This repository documents my work and key learnings from the NVIDIA Deep Learning Institute's "Fundamentals of Deep Learning" course. The main project involved building, training, and fine-tuning a Convolutional Neural Network (CNN) to classify images of fruit as either fresh or rotten.
The model was successfully trained to identify 6 distinct categories (e.g., fresh apple, rotten apple, fresh banana, etc.) using a dataset from Kaggle.

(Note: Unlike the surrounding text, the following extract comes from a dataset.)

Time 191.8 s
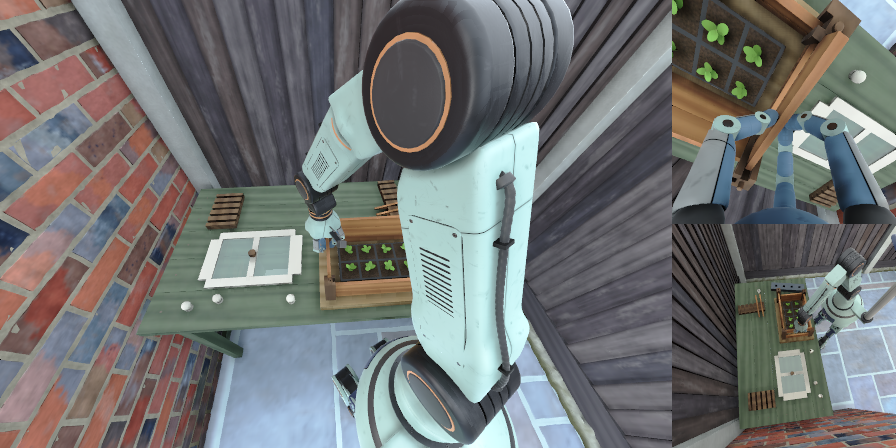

This project provided hands-on experience with several core deep learning concepts:
-
Transfer Learning: I used a pre-trained model and initially froze its base layers. This technique leverages powerful, generalized features (like edges, shapes, and colors) learned from the massive ImageNet dataset. By training only the final classification layer (the "head"), we can achieve high accuracy with less data and computational cost.
-
Data Augmentation: To prevent overfitting and create a more robust model, the training data was augmented with random transformations. This process artificially expands the dataset by creating modified versions of the images, teaching the model to generalize better.
-
Model Fine-Tuning: After the initial training, the entire model was "unfrozen," and training continued with a lower learning rate. This step fine-tunes the pre-trained layers, allowing them to adapt more specifically to the features of our fruit dataset, which ultimately boosted the model's accuracy.
The following transformations were applied to the training images to diversify the dataset:
random_trans = transforms.Compose([
# Resize all images to a consistent input size
transforms.Resize((IMG_WIDTH, IMG_HEIGHT)),
# Apply random transformations for augmentation
transforms.RandomHorizontalFlip(p=0.5),
transforms.RandomRotation(15),
transforms.ColorJitter(brightness=0.2, contrast=0.2, saturation=0.2),
# Convert image to a tensor and normalize
transforms.ToTensor(),
transforms.Normalize(
mean=[0.485, 0.456, 0.406],
std=[0.229, 0.224, 0.225]
) # Standard ImageNet normalization
])epochs = 10
for epoch in range(epochs):
print('Epoch: {}'.format(epoch))
utils.train(my_model, train_loader, train_N, random_trans, optimizer, loss_function)
utils.validate(my_model, valid_loader, valid_N, loss_function)- Epochs: 10
- Batch Size: 64
The final model performed exceptionally well, surpassing the assessment's requirements.
- Accuracy Required: > 0.92
- Final Model Accuracy: 0.9514